La clé se trouve dans cette exigence « pour retrouver ma confiance en moi, j’avais besoin d’avoir confiance en quelqu’un ». Mais cette confiance repose sur des rencontres et demande du temps. On ne peut l’imposer, mais l’important est d’en connaître la valeur, et d’essayer sans cesse d’en créer les conditions. Pour avoir un rôle thérapeutique, il faut savoir que la guérison est toujours possible et que les rechutes, comme dans le cas de Barbara, ne signifient pas le retour à la case départ mais un temps d’adaptation qui n’a pas en lui-même une signification péjorative. Le caractère paradoxal du lien humain se retrouve en effet dans la construction du lien thérapeutique. Créer la confiance, certes, mais à condition que le sujet ne soit pas mort entre temps, ou enfermé dans ses contraintes alimentaires mortifères. L’expérience montre que ce qu’on fait nous fait et l’enfermement prolongé dans l’amaigrissement peut conduire à une chronicité, dont il est bien difficile de sortir quand il n’y a pas eu reprise de poids, même temporaire. À une contrainte émotionnelle, on est parfois obligé d’opposer une contrainte thérapeutique. Mais il faut savoir pourquoi on le fait. La contrainte peut et doit être une forme d’attention, pour qu’à terme, le patient retrouve sa liberté.

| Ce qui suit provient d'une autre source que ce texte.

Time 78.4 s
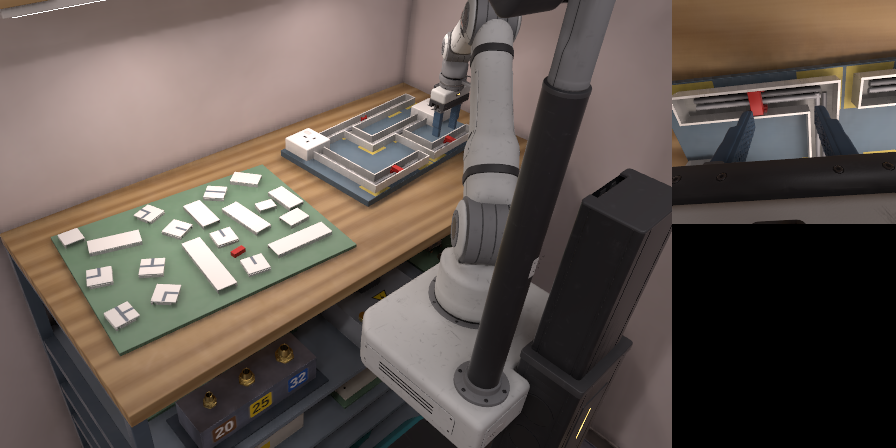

Elle participe alors des conditions de retour d’une possible confiance. Son absence peut être une forme d’abandon pouvant aller jusqu’à la mort.
Mais pourquoi l’anorexie mentale ? Il n’y a pas une cause mais plusieurs nous dit Barbara et l’anorexie n’est la faute de personne. C’est la rencontre là encore, entre un tempérament, des résonances émotionnelles personnelles et des personnes et des événements dont certains sont un potentiel pathogène particulier. Ce tempérament sensible est à la fois comme toujours un atout et un risque. On voit bien les deux potentialités chez Barbara, qui font de la destructivité une forme négative de la créativité qui peut se nourrir de la même force d’appétence à la vie basculant dans un sens ou l’autre en fonction des rencontres et des événements de la vie.

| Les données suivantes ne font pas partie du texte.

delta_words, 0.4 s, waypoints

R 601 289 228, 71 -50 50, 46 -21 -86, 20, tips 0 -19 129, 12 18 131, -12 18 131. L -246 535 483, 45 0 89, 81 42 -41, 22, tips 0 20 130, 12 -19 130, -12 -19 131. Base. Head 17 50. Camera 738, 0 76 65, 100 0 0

La base de tout c’est le « psychique » nous dit Barbara. En fait le psychique devient l’otage de contraintes émotionnelles, c’est-à-dire d’origine biologique liées à notre tempérament, cette « angoisse perpétuelle de la vie au fond de moi ». Mais le psychique, cette capacité réflexive propre aux humains, devient l’atout essentiel de la guérison quand l’ « envie de guérir » peut s’appuyer sur la confiance retrouvée en quelqu’un.
Quoiqu’il en soit, des enseignements susceptibles d’aider familles et thérapeutes découlent de ce témoignage : l’importance de la qualité de l’accueil, de la continuité des soins mais aussi de leur diversité, la place à accorder à la famille, parents comme fratrie, mais aussi….le besoin criant de services hospitaliers pour ceux qui ont dépassé l’adolescence alors que le soin n’en est que plus urgent.